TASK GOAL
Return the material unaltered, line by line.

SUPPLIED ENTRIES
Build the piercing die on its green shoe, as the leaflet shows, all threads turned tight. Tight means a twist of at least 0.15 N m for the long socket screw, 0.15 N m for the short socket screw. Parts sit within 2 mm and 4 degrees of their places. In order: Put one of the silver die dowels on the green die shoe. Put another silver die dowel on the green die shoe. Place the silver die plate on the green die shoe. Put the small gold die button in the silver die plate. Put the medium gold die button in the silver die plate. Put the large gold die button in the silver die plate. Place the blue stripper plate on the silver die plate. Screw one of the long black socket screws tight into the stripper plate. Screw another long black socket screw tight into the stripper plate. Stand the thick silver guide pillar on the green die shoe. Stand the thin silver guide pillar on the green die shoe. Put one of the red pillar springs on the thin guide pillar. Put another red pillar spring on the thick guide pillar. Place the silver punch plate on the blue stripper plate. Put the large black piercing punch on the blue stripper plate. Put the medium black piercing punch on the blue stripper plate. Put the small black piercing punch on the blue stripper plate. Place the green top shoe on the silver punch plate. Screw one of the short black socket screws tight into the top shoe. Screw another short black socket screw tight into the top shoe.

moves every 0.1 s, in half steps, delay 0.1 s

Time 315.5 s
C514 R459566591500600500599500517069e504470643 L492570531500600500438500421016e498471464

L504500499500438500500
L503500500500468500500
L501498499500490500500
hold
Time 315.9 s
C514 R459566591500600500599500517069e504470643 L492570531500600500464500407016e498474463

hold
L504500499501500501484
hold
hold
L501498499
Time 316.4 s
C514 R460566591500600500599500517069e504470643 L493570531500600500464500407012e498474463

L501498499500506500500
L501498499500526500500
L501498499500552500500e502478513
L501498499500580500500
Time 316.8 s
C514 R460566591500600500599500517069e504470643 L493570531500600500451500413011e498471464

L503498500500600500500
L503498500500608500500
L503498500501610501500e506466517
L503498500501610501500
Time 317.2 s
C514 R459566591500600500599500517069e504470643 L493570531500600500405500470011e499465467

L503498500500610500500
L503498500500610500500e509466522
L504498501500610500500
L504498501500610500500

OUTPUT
Build the piercing die on its green shoe, as the leaflet shows, all threads turned tight. Tight means a twist of at least 0.15 N m for the long socket screw, 0.15 N m for the short socket screw. Parts sit within 2 mm and 4 degrees of their places. In order: Put one of the silver die dowels on the green die shoe. Put another silver die dowel on the green die shoe. Place the silver die plate on the green die shoe. Put the small gold die button in the silver die plate. Put the medium gold die button in the silver die plate. Put the large gold die button in the silver die plate. Place the blue stripper plate on the silver die plate. Screw one of the long black socket screws tight into the stripper plate. Screw another long black socket screw tight into the stripper plate. Stand the thick silver guide pillar on the green die shoe. Stand the thin silver guide pillar on the green die shoe. Put one of the red pillar springs on the thin guide pillar. Put another red pillar spring on the thick guide pillar. Place the silver punch plate on the blue stripper plate. Put the large black piercing punch on the blue stripper plate. Put the medium black piercing punch on the blue stripper plate. Put the small black piercing punch on the blue stripper plate. Place the green top shoe on the silver punch plate. Screw one of the short black socket screws tight into the top shoe. Screw another short black socket screw tight into the top shoe.

moves every 0.1 s, in half steps, delay 0.1 s

Time 315.5 s
C514 R459566591500600500599500517069e504470643 L492570531500600500438500421016e498471464

L504500499500438500500
L503500500500468500500
L501498499500490500500
hold
Time 315.9 s
C514 R459566591500600500599500517069e504470643 L492570531500600500464500407016e498474463

hold
L504500499501500501484
hold
hold
L501498499
Time 316.4 s
C514 R460566591500600500599500517069e504470643 L493570531500600500464500407012e498474463

L501498499500506500500
L501498499500526500500
L501498499500552500500e502478513
L501498499500580500500
Time 316.8 s
C514 R460566591500600500599500517069e504470643 L493570531500600500451500413011e498471464

L503498500500600500500
L503498500500608500500
L503498500501610501500e506466517
L503498500501610501500
Time 317.2 s
C514 R459566591500600500599500517069e504470643 L493570531500600500405500470011e499465467

L503498500500610500500
L503498500500610500500e509466522
L504498501500610500500
L504498501500610500500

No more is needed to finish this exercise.